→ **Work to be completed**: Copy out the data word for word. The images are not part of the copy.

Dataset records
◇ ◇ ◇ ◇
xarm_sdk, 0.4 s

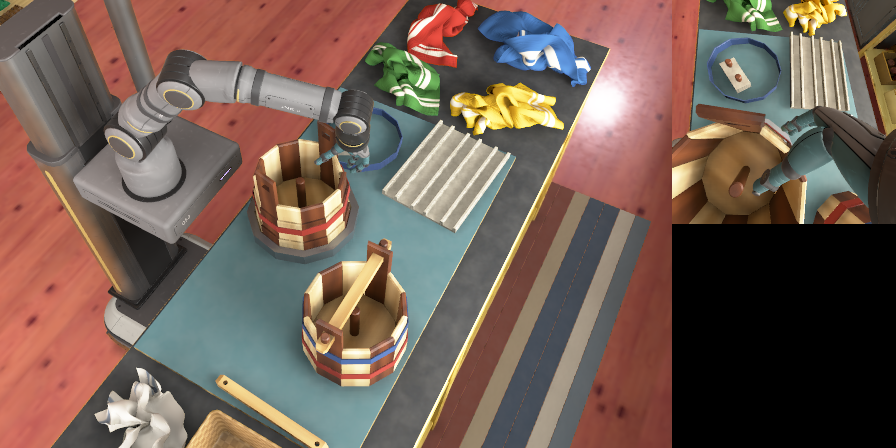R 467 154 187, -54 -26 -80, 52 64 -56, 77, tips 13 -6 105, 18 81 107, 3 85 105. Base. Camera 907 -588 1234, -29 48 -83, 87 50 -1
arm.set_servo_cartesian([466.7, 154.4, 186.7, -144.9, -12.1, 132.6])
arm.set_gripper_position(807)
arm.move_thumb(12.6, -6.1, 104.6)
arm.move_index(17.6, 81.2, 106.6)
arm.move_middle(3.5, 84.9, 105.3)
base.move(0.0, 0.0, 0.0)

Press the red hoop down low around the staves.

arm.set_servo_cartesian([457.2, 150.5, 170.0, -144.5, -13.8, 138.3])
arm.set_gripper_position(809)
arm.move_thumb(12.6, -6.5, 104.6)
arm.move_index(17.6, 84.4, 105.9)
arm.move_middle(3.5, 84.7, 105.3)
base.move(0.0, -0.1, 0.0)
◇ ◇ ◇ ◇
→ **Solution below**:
xarm_sdk, 0.4 s

R 467 154 187, -54 -26 -80, 52 64 -56, 77, tips 13 -6 105, 18 81 107, 3 85 105. Base. Camera 907 -588 1234, -29 48 -83, 87 50 -1
arm.set_servo_cartesian([466.7, 154.4, 186.7, -144.9, -12.1, 132.6])
arm.set_gripper_position(807)
arm.move_thumb(12.6, -6.1, 104.6)
arm.move_index(17.6, 81.2, 106.6)
arm.move_middle(3.5, 84.9, 105.3)
base.move(0.0, 0.0, 0.0)

Press the red hoop down low around the staves.

arm.set_servo_cartesian([457.2, 150.5, 170.0, -144.5, -13.8, 138.3])
arm.set_gripper_position(809)
arm.move_thumb(12.6, -6.5, 104.6)
arm.move_index(17.6, 84.4, 105.9)
arm.move_middle(3.5, 84.7, 105.3)
base.move(0.0, -0.1, 0.0)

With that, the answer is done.